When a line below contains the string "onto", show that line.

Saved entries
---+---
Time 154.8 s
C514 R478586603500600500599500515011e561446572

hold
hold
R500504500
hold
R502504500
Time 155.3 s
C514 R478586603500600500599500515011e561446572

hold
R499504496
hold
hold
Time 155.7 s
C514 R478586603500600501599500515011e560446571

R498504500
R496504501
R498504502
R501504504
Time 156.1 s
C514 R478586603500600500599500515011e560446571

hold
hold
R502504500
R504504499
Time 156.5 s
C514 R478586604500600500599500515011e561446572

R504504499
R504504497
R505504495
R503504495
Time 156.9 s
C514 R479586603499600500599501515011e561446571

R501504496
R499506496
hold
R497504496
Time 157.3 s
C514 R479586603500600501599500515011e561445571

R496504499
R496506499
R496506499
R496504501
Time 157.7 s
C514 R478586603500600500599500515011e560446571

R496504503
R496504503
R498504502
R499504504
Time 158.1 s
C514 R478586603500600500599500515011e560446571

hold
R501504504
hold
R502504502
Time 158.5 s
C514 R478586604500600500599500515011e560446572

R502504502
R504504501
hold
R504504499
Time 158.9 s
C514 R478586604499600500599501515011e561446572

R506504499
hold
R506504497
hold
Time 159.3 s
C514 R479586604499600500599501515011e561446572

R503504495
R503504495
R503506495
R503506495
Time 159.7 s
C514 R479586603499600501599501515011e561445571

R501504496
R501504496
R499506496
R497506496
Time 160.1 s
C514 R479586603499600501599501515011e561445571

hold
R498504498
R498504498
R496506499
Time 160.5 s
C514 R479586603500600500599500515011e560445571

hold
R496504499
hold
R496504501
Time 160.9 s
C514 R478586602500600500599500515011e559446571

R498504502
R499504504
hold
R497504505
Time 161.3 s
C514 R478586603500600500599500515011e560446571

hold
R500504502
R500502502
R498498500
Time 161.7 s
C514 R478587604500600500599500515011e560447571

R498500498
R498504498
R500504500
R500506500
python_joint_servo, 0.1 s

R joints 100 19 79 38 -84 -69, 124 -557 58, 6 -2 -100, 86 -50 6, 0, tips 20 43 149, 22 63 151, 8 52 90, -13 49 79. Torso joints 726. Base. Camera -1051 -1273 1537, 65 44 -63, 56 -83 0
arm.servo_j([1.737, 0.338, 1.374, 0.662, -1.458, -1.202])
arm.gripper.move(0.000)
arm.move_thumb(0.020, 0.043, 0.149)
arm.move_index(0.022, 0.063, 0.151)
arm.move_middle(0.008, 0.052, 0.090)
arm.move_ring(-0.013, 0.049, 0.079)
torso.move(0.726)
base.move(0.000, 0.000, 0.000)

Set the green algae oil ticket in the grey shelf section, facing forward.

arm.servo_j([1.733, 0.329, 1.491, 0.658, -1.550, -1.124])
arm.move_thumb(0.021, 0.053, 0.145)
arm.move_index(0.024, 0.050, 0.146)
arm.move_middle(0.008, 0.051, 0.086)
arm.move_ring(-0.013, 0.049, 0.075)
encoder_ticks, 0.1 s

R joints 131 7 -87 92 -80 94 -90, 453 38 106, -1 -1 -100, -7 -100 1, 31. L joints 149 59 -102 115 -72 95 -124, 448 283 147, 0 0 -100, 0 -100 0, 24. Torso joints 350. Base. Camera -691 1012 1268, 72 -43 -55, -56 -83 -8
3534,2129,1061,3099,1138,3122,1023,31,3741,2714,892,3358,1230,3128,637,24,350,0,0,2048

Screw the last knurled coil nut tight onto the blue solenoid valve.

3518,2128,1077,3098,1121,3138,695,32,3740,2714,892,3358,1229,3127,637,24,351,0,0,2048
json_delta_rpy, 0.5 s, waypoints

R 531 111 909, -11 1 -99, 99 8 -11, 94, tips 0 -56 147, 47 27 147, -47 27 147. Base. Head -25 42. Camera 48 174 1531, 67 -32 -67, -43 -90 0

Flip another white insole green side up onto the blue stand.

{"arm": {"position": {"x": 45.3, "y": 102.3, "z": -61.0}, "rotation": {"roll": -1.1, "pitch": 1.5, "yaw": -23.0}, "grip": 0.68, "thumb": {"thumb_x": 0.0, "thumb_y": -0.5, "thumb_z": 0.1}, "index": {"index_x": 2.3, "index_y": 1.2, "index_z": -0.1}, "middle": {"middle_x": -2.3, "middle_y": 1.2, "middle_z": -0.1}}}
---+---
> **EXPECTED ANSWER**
Screw the last knurled coil nut tight onto the blue solenoid valve.
Flip another white insole green side up onto the blue stand.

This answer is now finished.